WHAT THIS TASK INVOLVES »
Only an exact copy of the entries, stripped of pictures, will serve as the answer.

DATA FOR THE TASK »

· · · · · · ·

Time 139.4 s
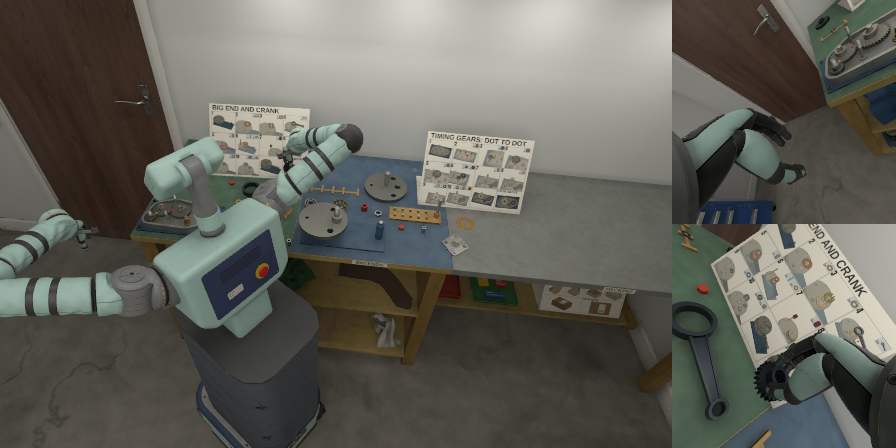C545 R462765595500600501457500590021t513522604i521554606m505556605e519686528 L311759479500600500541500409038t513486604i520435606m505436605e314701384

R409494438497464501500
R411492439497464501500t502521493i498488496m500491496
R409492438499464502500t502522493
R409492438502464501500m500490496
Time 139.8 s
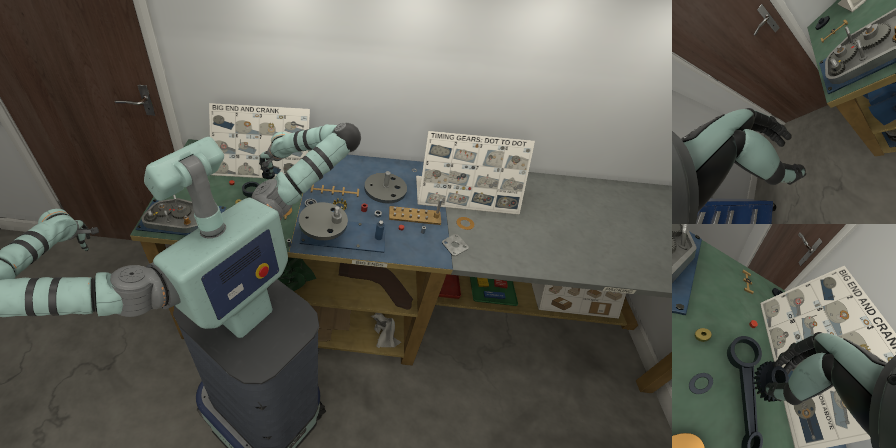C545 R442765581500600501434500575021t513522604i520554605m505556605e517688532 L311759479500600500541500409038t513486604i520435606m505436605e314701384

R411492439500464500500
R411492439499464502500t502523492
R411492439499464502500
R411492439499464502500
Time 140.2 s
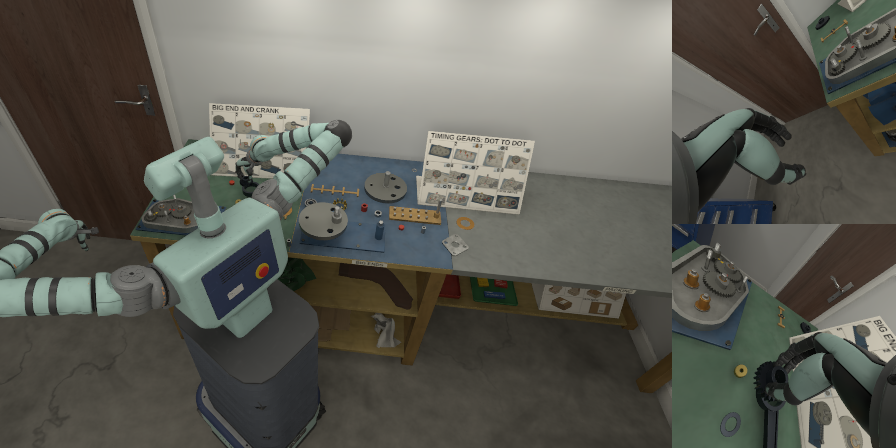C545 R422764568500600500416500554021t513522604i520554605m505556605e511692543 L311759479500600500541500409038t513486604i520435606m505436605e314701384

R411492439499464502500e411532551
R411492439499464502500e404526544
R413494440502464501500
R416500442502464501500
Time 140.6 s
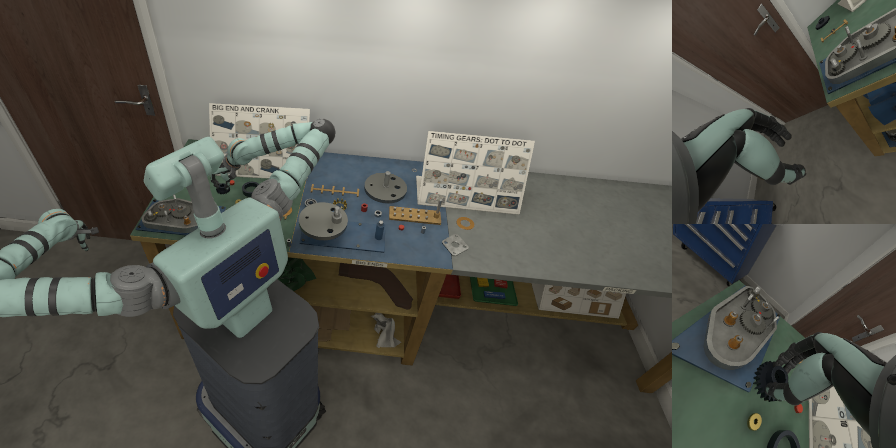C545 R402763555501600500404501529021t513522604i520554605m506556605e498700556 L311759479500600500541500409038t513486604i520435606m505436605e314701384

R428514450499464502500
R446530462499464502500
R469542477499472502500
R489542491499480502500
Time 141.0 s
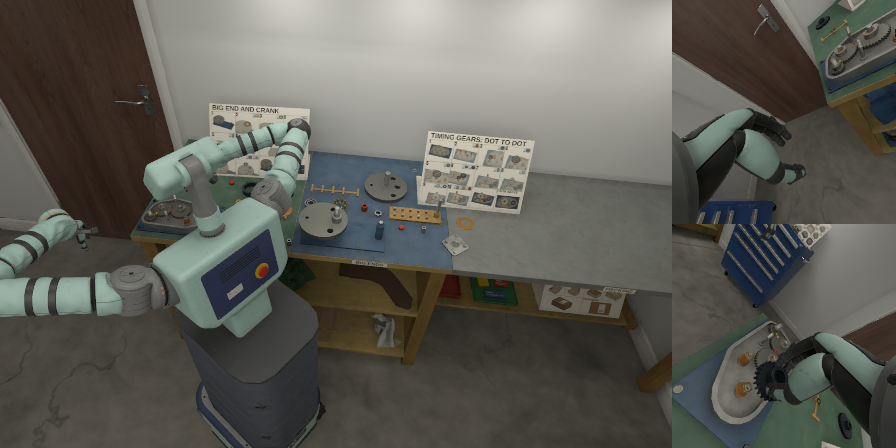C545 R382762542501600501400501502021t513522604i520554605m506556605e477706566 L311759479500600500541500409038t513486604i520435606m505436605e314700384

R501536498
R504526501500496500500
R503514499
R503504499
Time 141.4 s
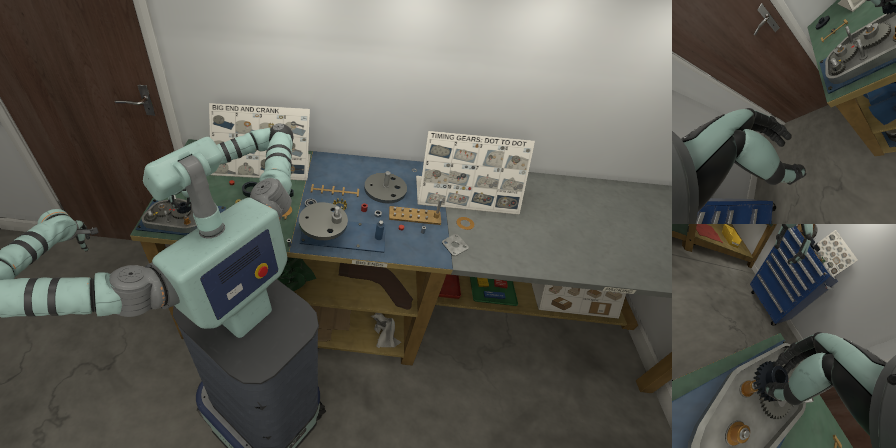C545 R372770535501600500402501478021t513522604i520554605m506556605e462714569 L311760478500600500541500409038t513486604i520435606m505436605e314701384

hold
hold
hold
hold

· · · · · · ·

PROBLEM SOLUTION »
Time 139.4 s
C545 R462765595500600501457500590021t513522604i521554606m505556605e519686528 L311759479500600500541500409038t513486604i520435606m505436605e314701384

R409494438497464501500
R411492439497464501500t502521493i498488496m500491496
R409492438499464502500t502522493
R409492438502464501500m500490496
Time 139.8 s
C545 R442765581500600501434500575021t513522604i520554605m505556605e517688532 L311759479500600500541500409038t513486604i520435606m505436605e314701384

R411492439500464500500
R411492439499464502500t502523492
R411492439499464502500
R411492439499464502500
Time 140.2 s
C545 R422764568500600500416500554021t513522604i520554605m505556605e511692543 L311759479500600500541500409038t513486604i520435606m505436605e314701384

R411492439499464502500e411532551
R411492439499464502500e404526544
R413494440502464501500
R416500442502464501500
Time 140.6 s
C545 R402763555501600500404501529021t513522604i520554605m506556605e498700556 L311759479500600500541500409038t513486604i520435606m505436605e314701384

R428514450499464502500
R446530462499464502500
R469542477499472502500
R489542491499480502500
Time 141.0 s
C545 R382762542501600501400501502021t513522604i520554605m506556605e477706566 L311759479500600500541500409038t513486604i520435606m505436605e314700384

R501536498
R504526501500496500500
R503514499
R503504499
Time 141.4 s
C545 R372770535501600500402501478021t513522604i520554605m506556605e462714569 L311760478500600500541500409038t513486604i520435606m505436605e314701384

hold
hold
hold
hold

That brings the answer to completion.